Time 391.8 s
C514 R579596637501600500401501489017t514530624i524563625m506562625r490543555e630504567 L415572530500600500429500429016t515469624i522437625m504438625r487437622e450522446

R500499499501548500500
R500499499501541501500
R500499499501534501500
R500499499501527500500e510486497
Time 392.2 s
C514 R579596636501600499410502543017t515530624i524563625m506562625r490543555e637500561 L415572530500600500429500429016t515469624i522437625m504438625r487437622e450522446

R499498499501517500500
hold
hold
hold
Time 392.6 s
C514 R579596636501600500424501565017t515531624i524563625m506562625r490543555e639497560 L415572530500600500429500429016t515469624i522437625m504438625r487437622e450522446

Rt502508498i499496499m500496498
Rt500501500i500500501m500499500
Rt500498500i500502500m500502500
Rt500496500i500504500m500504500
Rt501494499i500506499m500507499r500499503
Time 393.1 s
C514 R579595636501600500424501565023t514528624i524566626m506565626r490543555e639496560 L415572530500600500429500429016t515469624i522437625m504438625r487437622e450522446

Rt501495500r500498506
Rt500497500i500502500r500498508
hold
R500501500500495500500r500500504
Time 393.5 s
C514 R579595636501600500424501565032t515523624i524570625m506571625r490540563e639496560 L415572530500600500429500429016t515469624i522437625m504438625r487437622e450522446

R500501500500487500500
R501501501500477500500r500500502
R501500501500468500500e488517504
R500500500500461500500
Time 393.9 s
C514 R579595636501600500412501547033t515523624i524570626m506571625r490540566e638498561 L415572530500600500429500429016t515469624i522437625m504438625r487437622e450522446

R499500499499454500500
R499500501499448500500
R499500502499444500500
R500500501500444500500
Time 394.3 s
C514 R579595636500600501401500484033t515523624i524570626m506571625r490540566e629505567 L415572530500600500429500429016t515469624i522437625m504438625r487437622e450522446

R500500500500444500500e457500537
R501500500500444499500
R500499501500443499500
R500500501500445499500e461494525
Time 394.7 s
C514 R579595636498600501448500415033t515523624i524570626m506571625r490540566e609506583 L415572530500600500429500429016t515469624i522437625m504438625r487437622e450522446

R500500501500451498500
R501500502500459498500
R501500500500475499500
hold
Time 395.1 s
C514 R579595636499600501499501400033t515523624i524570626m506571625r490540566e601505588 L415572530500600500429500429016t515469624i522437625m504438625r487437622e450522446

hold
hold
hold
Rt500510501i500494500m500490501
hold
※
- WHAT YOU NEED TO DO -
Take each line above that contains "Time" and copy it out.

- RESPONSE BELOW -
Time 391.8 s
Time 392.2 s
Time 392.6 s
Time 393.1 s
Time 393.5 s
Time 393.9 s
Time 394.3 s
Time 394.7 s
Time 395.1 s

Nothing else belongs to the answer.